Jana was momentarily silent. She sighed and wanted to respond gently when a sudden bang could be heard from the inner city. A pure pillar of white light shot into the sky, vanishing the darkness and lighting up the sky. It was as though Mother Marsha had shed her first tear in the darkness, just like how it was described in Kirrlutz’s poems of the world’s creation.
The light was born in the darkness, bestowing blessed wisdom, spirit and resplendence to the creatures.
Jana and the mercenaries around her looked to the sky in rapt wonder. A Magic Formation began to expand in the sky, reaching a span of hundred meters before it exploded and blasted the clouds apart, and the final form of the magic was—
“Graudin is dead.”
Words burned in the sky like fire.
Her voice was flat in tone.
“My Lord is asking us to respond to him.” She said.
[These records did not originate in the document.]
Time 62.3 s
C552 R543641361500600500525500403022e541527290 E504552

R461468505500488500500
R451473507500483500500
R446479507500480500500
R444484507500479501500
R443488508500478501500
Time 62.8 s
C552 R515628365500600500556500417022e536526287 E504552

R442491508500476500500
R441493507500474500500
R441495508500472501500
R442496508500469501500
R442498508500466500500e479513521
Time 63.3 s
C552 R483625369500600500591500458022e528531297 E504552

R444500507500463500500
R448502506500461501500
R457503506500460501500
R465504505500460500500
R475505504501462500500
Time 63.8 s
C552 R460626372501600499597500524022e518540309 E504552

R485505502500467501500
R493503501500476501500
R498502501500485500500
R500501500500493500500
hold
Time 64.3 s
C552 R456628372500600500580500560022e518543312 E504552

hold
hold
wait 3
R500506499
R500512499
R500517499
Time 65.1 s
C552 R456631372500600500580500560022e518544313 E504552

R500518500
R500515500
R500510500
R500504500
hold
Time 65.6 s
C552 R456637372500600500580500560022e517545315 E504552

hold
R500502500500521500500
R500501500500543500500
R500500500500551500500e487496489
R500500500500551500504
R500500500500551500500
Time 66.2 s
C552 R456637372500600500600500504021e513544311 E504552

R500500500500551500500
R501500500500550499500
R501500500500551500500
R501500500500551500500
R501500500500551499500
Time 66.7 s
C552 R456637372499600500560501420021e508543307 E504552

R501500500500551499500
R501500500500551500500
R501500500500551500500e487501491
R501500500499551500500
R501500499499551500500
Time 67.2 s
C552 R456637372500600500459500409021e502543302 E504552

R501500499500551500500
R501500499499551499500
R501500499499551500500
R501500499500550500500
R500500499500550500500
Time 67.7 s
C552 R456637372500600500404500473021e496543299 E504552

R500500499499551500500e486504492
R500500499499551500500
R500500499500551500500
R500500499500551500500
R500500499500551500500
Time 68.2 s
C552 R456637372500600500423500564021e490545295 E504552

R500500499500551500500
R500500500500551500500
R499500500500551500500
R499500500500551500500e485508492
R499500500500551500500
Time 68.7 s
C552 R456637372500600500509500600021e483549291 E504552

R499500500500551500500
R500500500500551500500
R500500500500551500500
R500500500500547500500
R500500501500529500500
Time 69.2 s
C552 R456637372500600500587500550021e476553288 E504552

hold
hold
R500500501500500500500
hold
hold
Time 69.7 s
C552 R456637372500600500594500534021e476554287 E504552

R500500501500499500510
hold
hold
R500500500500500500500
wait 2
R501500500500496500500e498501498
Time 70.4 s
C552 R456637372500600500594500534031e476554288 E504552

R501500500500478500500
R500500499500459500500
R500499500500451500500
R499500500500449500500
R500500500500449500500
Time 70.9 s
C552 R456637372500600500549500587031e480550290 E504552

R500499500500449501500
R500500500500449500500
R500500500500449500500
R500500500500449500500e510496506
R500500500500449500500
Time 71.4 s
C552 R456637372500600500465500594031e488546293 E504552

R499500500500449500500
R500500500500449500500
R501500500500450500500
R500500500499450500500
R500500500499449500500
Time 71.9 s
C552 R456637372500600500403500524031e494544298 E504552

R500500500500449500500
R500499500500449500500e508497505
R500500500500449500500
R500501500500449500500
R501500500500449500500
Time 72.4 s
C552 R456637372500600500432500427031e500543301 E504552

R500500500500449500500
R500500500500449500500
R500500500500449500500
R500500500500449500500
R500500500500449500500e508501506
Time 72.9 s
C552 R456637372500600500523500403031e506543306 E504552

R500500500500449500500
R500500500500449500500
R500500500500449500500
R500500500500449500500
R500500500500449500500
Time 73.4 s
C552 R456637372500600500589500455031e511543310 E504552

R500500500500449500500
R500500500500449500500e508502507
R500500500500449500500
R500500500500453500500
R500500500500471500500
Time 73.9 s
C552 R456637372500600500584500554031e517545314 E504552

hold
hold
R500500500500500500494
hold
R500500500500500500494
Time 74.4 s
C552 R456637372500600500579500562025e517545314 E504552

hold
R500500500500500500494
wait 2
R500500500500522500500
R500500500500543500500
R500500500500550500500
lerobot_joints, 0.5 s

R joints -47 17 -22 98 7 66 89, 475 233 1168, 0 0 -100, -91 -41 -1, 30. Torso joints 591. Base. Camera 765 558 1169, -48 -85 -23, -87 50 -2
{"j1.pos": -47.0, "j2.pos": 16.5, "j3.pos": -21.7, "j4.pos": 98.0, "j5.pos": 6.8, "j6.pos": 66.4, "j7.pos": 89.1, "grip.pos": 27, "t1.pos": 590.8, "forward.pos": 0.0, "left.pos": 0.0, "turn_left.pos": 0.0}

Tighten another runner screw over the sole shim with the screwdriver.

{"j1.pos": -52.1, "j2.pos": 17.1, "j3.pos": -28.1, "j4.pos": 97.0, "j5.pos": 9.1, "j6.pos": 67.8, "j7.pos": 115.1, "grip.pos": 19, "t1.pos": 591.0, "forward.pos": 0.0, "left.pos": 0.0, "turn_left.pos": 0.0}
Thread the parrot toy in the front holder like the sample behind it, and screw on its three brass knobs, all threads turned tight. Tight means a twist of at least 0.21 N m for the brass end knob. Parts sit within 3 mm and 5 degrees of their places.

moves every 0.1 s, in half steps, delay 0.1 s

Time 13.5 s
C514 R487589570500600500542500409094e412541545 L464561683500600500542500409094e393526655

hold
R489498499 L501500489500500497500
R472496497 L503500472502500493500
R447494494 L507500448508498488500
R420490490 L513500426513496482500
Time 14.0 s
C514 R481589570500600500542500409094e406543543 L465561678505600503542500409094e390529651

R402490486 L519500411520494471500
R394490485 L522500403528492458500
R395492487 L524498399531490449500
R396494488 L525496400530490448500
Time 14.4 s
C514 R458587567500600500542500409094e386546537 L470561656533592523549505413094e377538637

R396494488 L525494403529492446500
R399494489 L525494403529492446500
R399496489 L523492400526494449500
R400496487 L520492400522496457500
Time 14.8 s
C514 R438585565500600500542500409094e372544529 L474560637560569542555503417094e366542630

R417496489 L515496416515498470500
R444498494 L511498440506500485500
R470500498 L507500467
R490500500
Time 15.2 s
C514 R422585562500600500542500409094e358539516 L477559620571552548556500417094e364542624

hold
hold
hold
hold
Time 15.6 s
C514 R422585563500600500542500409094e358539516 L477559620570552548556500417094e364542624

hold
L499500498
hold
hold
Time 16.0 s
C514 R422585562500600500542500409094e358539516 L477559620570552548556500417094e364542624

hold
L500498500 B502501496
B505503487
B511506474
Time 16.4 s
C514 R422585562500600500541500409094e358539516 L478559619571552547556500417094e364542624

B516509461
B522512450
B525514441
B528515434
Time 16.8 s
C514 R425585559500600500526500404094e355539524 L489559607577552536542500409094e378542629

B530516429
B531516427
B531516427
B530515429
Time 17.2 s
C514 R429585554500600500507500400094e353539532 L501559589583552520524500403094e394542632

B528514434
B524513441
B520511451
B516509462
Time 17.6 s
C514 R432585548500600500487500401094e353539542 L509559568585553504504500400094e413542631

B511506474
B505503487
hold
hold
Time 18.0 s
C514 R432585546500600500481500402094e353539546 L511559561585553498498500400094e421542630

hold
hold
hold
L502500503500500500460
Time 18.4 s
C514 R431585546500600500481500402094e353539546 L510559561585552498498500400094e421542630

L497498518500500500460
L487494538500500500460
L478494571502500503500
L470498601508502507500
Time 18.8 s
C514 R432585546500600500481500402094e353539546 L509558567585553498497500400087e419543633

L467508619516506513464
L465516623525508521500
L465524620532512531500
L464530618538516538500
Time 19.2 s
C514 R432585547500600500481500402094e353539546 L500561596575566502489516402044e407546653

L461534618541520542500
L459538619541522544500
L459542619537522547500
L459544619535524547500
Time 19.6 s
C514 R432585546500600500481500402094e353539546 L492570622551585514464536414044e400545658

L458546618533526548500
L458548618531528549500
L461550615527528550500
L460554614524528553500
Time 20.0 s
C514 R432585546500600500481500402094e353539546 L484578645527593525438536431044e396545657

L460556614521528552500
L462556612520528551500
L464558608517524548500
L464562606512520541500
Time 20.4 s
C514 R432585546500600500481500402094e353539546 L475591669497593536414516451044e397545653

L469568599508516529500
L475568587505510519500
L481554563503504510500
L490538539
“My…… lord?” The youth replied in shock.
“That idiot Cornelius has chosen to stick that young noble, so why would I not dare to? Graudin is dead, and Lord Gaston has given me his answer. From now onwards, I shall follow him.” She lowered her head and laughed before she shook her head: “Unfortunately, it seems that time has run out.”
“There is no ‘but.’ Are we able to send a signal?”
“…… The necromancers have used Black Magic and shrouded the streets with a spell. Only the Light and Dark elements can be utilized. Trying to use other Elements end up fizzling. We don’t have a priest or wizard in our group, and our strongest Elementalist is an Iron-ranked; he’s not able to use any magic at all.” He shook his head.
“How about Signalling Arrows?”
“Mouse said that stuff requires Elemental Mana.”
“Then we have to use our own means to buy some time for Lord Gaston.” She gritted her teeth once while she looked into the dark alleys before her.
She wore a solemn look, taking a moment to herself before she raised her head and turned around. Her rapier was pointed to the right: “Everyone here, listen up! A certain someone has given an answer to us through the biggest way possible, but we have failed to answer in return. I am now giving you the order to advance to the west gate. Either we stop the damned undead here, or they can walk past us by stepping over our dead bodies!”
The large street was silent for a moment, with Jana’s strict order echoing for several moments. Everyone stopped what they were doing as they looked at their commander.
“Answer me, are there any cowards in my army?”
“There are none!” The mercenaries raised their weapons and roared.
“Commander, why would you do this much for a noble—” The boy said through clenched teeth.
Jana laughed again and patted the boy’s head, while she got closer to his ear and whispered:
“Little boy, I know more about nobles than you do. If that young man is truly a proper noble, he wouldn’t have killed Graudin. The rules between the nobles are sacrosanct, and no one has broken them for the past few centuries—”
She took a few steps back and looked at the moon.
“Regardless of who he is, our deals between him and I are concluded.”
The boy looked at her in shock.
============ Raban’s POV =============
The fierce battle continued in the south gate. With the Firebrand’s commander careful watch, the mercenaries kept up a rhythmical approach of engaging the undead carefully, losing almost none of their own.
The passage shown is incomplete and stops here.